The REAL, Real Story

Recently delisted content aggregator Work Loss Data Institute (WLDI) published a write-up authored by Tom Ferrell Denniston (ODG, Account Executive), Dr. Stephen Norwood (ODG, Editor-in-Chief), and Phil Denniston (ODG, President). The write up was an attempt to “set the record straight” about the National Guidelines Clearinghouse’s (NGC’s) decision to remove the ODG content from its website.  In order to participate in the NGC, guidelines must meet the Institute of Medicine’s (IOM) standards for trustworthy guidelines (click here for more information on IOM’s standards). Here are some takeaways from WLDI’s write-up:

  • WLDI misrepresented both ReedGroup and the ACOEM Practice Guidelines on several occasions
  • WLDI degraded the State of Colorado’s Medical Treatment Guidelines, calling their inclusion in the NGC “ironic”
  • WLDI’s update cycles run contrary to IOM’s criteria for the development of true Evidence-based Medical guidelines (EBM)
  • WLDI asserts that ODG is now a “Data Driven” guideline

WLDI appears to be on a campaign to degrade reputable, not-for-profit public-serving institutions such as the NGC, AHRQ, and HHS.  The reason?  WLDI is trying to draw attention away from its failure to meet the criteria that defines EBM (click here for my prior post about specific areas cited by the NGC).  This is clearly in poor form, and any reasonable person closely following the series of events which have occurred since WorkComp Central first reported ODG’s removal from the NGC on June 23, 2016 would concur.  Ultimately, ODG’s post-removal behavior is not really the heart of the matter.
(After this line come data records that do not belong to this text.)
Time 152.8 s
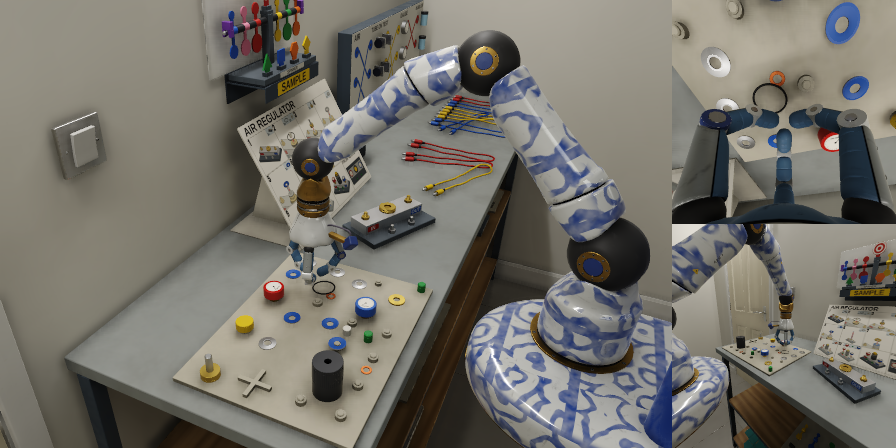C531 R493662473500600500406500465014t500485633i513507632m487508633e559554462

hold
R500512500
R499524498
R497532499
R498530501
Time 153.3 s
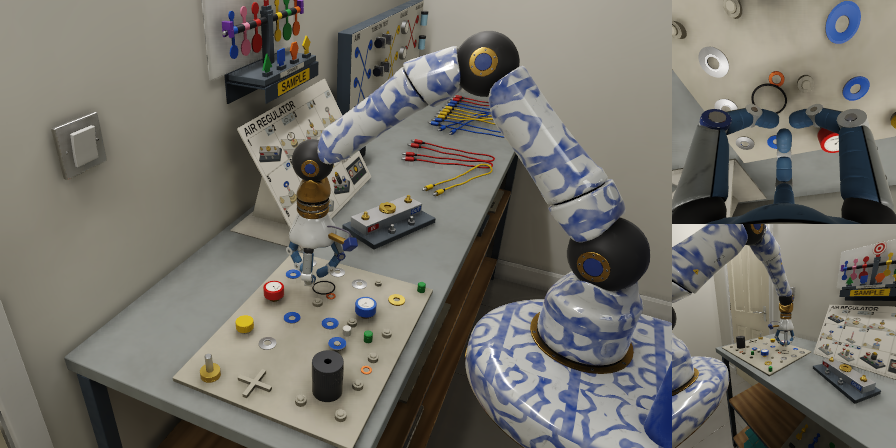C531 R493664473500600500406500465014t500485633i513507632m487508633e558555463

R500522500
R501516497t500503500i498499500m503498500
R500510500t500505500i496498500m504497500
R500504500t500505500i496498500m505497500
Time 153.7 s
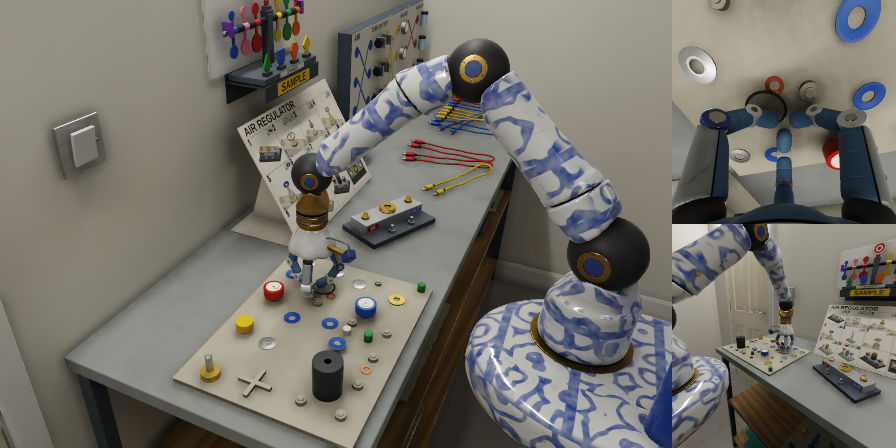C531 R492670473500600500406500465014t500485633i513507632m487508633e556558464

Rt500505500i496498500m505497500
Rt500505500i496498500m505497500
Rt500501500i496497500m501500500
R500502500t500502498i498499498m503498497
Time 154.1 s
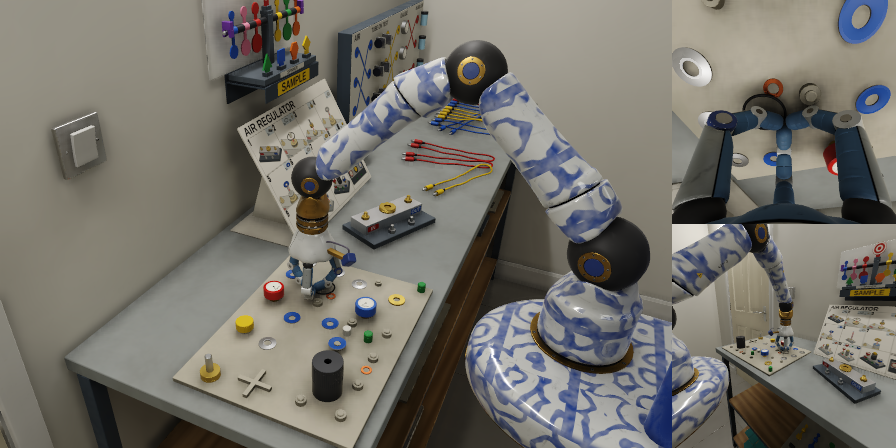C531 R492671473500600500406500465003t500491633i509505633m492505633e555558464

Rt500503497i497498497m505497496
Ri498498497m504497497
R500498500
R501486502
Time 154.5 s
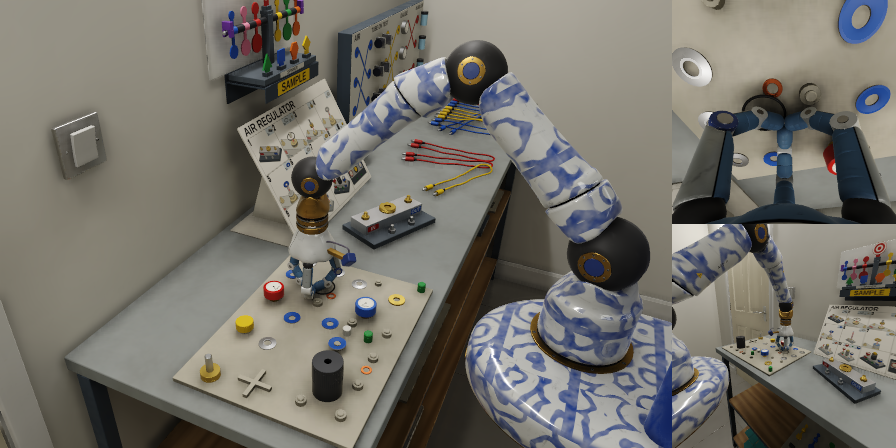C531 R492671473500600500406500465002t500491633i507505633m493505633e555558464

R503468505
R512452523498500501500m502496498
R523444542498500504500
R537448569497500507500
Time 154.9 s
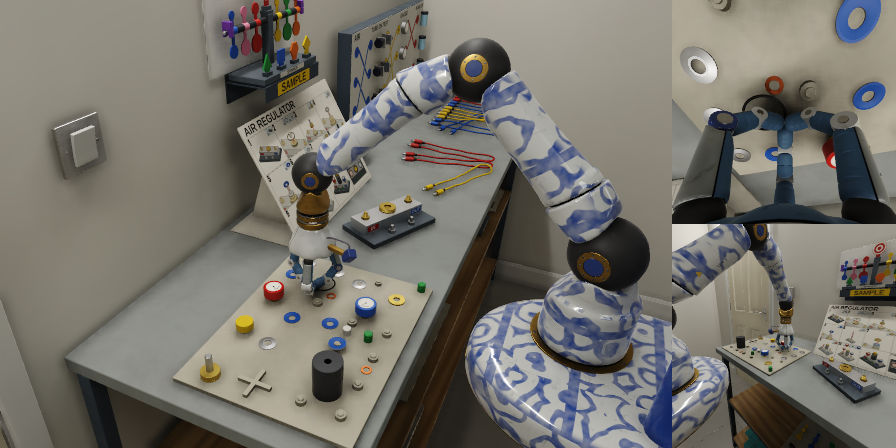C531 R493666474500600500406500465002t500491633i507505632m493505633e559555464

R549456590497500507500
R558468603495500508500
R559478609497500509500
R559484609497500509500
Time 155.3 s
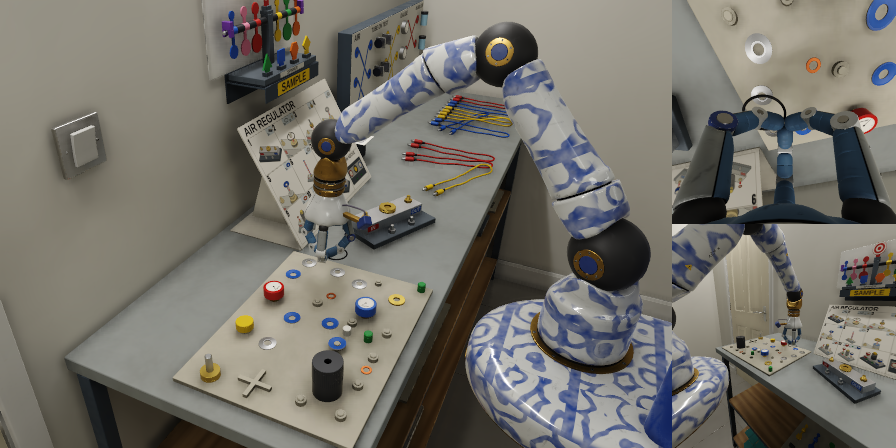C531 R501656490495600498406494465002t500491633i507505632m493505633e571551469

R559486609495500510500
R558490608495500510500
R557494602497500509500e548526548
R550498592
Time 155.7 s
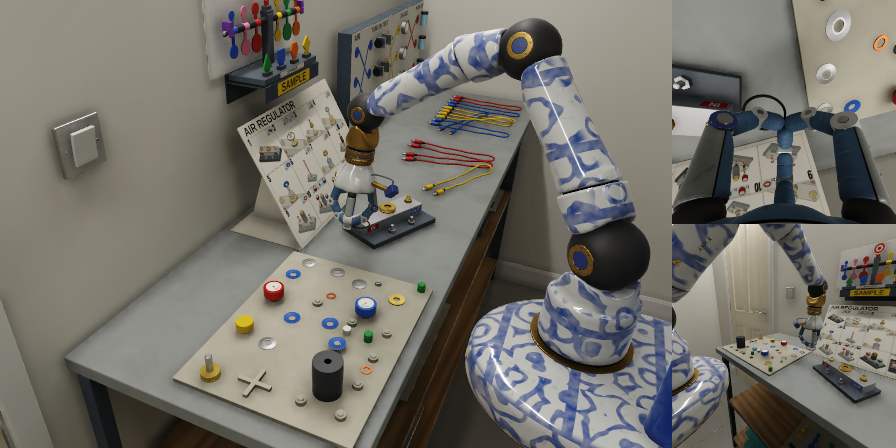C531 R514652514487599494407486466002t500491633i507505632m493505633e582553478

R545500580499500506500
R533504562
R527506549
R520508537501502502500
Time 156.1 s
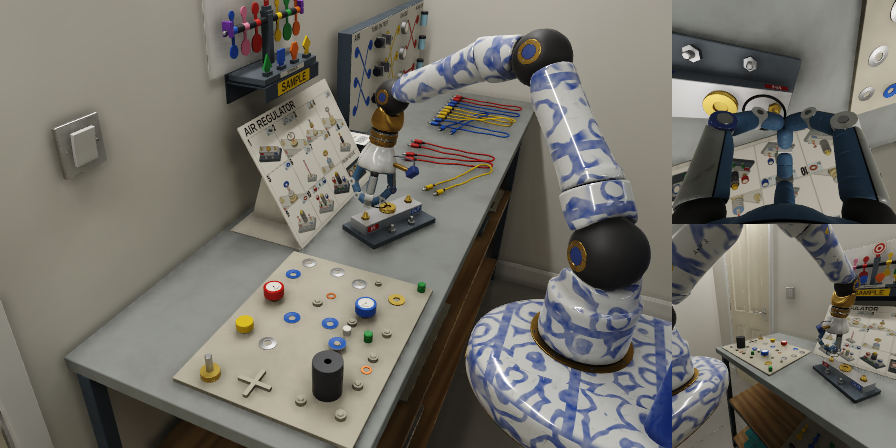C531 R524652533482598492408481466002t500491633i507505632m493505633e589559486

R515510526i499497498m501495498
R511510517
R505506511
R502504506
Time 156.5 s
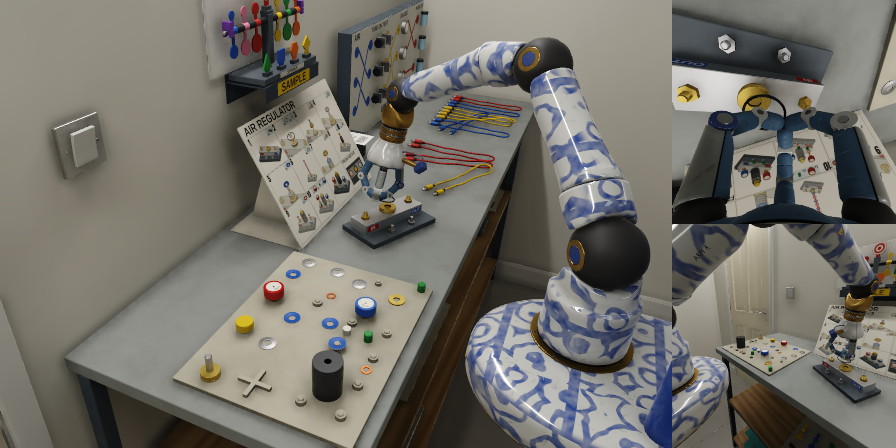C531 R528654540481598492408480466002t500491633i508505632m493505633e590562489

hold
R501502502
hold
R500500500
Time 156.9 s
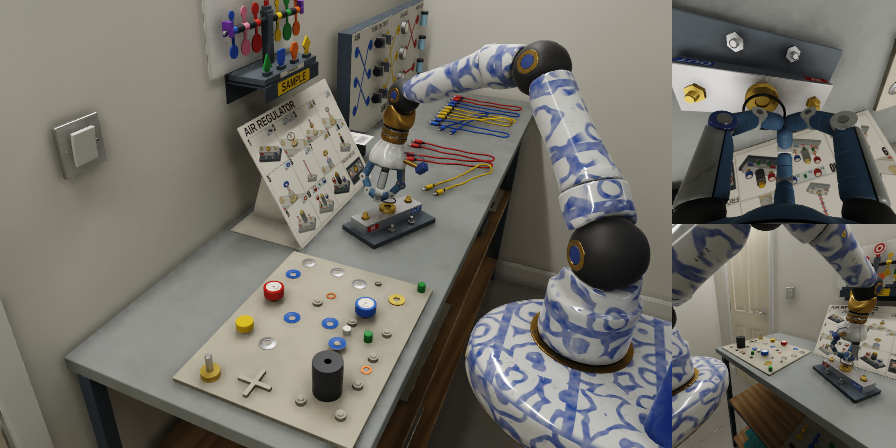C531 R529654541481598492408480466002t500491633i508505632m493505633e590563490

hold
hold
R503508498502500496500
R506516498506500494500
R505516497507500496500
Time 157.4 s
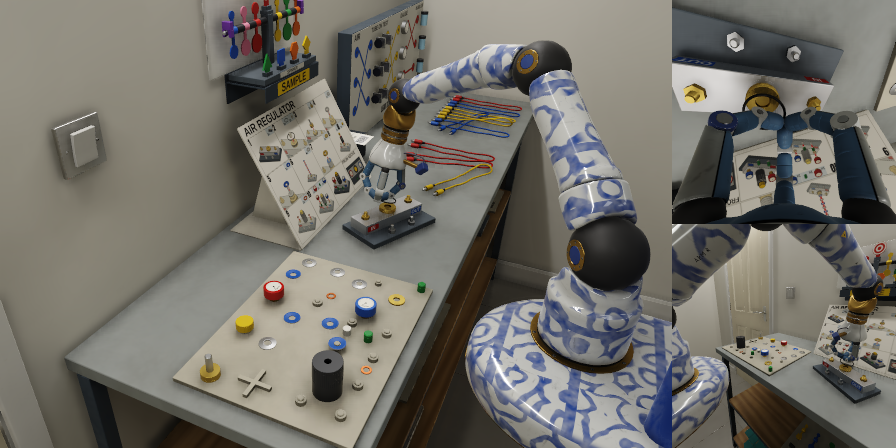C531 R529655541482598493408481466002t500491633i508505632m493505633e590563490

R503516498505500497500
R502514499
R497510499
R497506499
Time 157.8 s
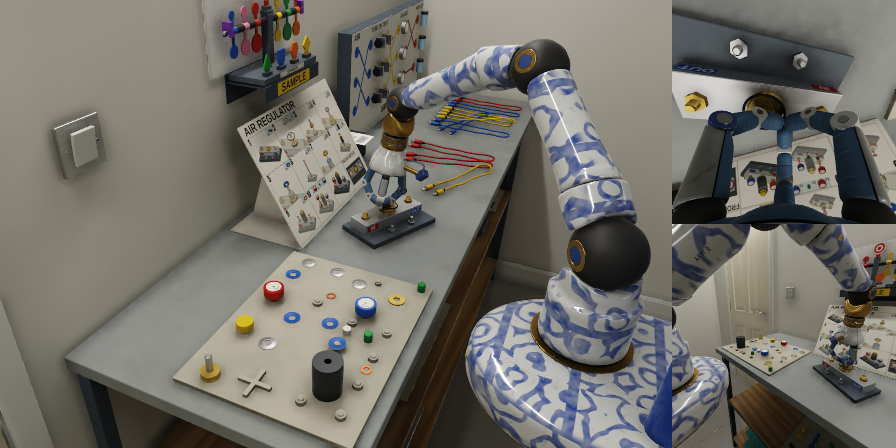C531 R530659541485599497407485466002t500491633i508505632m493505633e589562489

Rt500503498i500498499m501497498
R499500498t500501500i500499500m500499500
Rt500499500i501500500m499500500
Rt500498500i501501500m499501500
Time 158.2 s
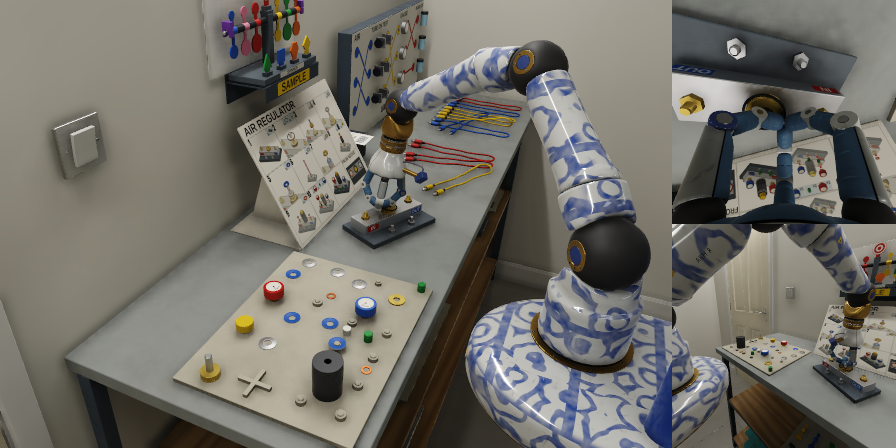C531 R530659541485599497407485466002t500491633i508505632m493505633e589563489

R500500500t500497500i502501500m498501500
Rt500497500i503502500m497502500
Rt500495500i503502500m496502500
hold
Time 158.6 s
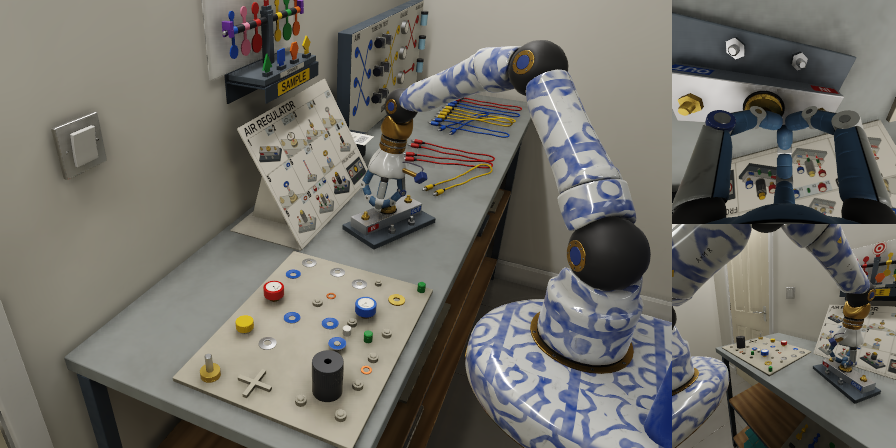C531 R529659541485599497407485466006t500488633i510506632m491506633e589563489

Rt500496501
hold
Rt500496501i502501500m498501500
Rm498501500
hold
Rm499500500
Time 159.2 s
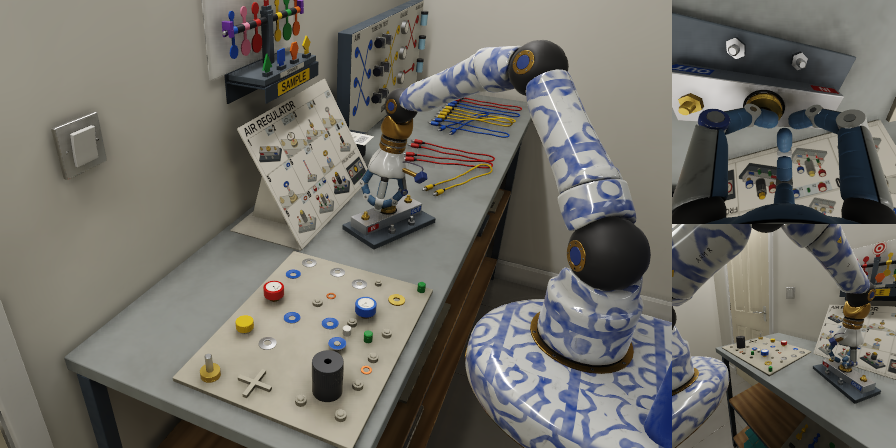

The vital element worth debating is that WLDI’s guidelines (ODG) are legislated/mandated as the standard of care for injured workers in a number of States’ workers’ compensation systems. The acceptance of sub-standard guidelines anywhere in our work comp system IS THE CRUX OF THE CONVERSATION.

Let me set aside the gross inaccuracies about ReedGroup and the state of Colorado for the time being.  I will address these inaccuracies at a later date.  For now, let’s take a look at how this all impacts worker health.  Look closely:

The write-up (and a 26-page PowerPoint deck released by WLDI, download here) boasts that “ODG continuously updates a large number of topics and recommendations” and “ODG Low Back Chapter alone has close to 500 Procedure Summary entries,updated monthly”.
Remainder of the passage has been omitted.